Em 1984, Negri escreveu a meias com Félix Guattari um livro que tem uma edição portuguesa publicada no Brasil com o título “As Verdades Nômades – Por Novos Espaço de Liberdade”, em que às tantas os autores lembra, que “(…) o Estado é o que permanece como uma das formas mais abjectas do poder quando a sociedade se desvia de suas responsabilidades colectivas. E não é só o tempo que levará a termo essa secreção monstruosa, mas antes de tudo as práticas organizadas que permitem à sociedade livrar-se do infantilismo colectivo ao qual a destinam os media e os equipamentos capitalistas. O Estado não é um monstro exterior que precisamos de afugentar ou domar. Ele está em toda parte, a começar em nós mesmos, na raiz do nosso inconsciente.”
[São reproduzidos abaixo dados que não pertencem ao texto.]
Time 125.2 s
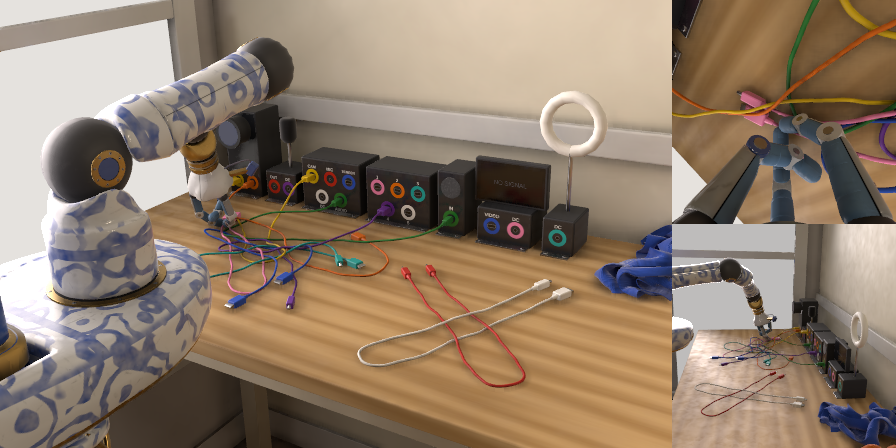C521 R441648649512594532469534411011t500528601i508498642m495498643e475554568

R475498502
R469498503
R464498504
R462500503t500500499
Já no que toca à denúncia da condição esclerótica e senil da esquerda, à sua incapacidade de responder às transformações impostas pelo capitalismo nesta sua fase extrema, Negri foi um dos autores que melhor soube fazer o diagnóstico dessa crise, e numa entrevista vincou como a esquerda tem ainda o esqueleto do capitalismo no seu armário, pois nasceu de uma interpretação objetivista e determinista do Capital de Marx. “Os líderes da esquerda gostariam de ser patrões, e como não o podem fazer a título privado, fazem-no a título público, no Estado. Indo mais longe, esses dirigentes nunca entenderam que o capital é o conceito de uma relação, de uma luta. Ou pior ainda, se o entenderam, decidiram fazer parte dele, procurando estar entre os que mandam. O socialismo não é outra coisa senão a transformação do Estado.”